The polarizing and misleading campaigns by powerful Western groups like Greenpeace against Shell’s 3D seismic survey off the wild coast of South Africa are misguided. Science does not support their misleading claims and Shell’s blockade harms South Africa and many poor people. Exploring the energy reserves of oil and gas in South Africa does not harm the country. South Africa is a net importer of oil and gas and is dependent on foreign countries. Its energy security, development and energy improvement must be prioritized. When a leading and responsible explorer is demonized, it sends the wrong message to investors, creates a volatile market and hurts everyone. Namibia has shown amazing maturity when it comes to Shell’s work in the country and is to be commended. We are confident that Shell’s exploration well in the Orange Basin, off the coast of Namibia, will be successful. The Graff-1 well is located in Block 2913A in the Orange Basin, where Shell is the operator and its partners are QatarEnergy and the Namibian National Oil Company, Namcor.
Consequently, as a whole, Africa must ensure a conducive and attractive environment for investment. There is no need to wait until October’s African Energy Week in Cape Town to find solutions. Despite the progress made to date in this area, more can be done to attract global players and international investors to the African market. In line with this, the African Energy Chamber (AEC), a leading voice on energy in Africa, strongly believes in the role and value that oil and gas play in Africa’s economies. Many changes are needed to give oil and gas companies the incentive to explore in Africa during the current recession. But we cannot stop there. We need to consider other weak points that discourage foreign operations in Africa and find ways to eliminate those challenges as well. So why not remove this obstacle? Trading with trusted explorers would help them avoid unnecessary delays and red tape. Making these changes would still allow them to emphasize their own priorities, and could also make COIs more likely to continue exploring within their borders.
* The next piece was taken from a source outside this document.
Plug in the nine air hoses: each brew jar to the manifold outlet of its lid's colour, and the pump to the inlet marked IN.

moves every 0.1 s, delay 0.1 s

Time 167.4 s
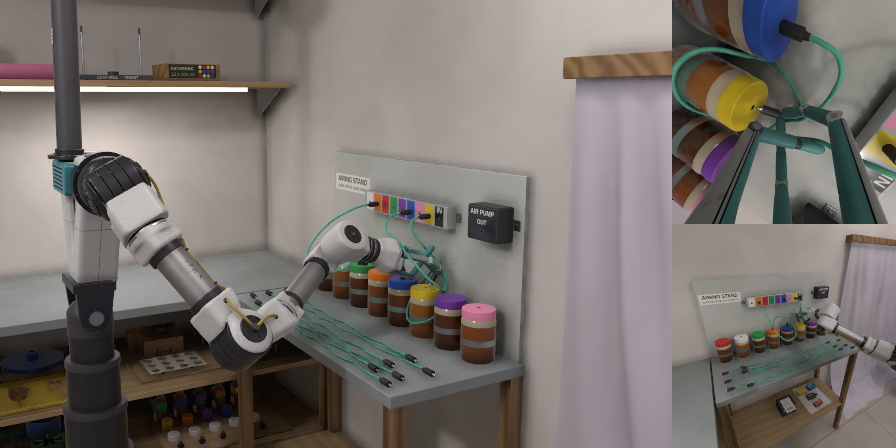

“Exploration, Exploration and Exploration. You can’t produce oil and natural gas if you don’t explore. You can’t let radicals stop scouting campaigns and you can’t let bureaucrats kick out companies with poor regulations like CEMAC‘s forex rules. Let’s face it, look at Algeria, where oil and gas production rates were already declining in 2019, before the pandemic, largely due to repeated project delays caused, among other challenges, by slow government approval. . During four licensing rounds, Algeria saw minimal interest from investors,” said NJ Ayuk, CEO of the African Chamber of Energy.
“Nigeria is also known for the slow pace at which it sanctions exploration projects. Even before COVID-19, its slow movement on this front contributed to a decline in oil production over a 10-year period,” Ayuk concluded.
As the year begins and new opportunities arise across the continent, the ACS remains committed to helping African producer states accelerate project activities, improve production and usher in a new era of socio-economic growth and well-being.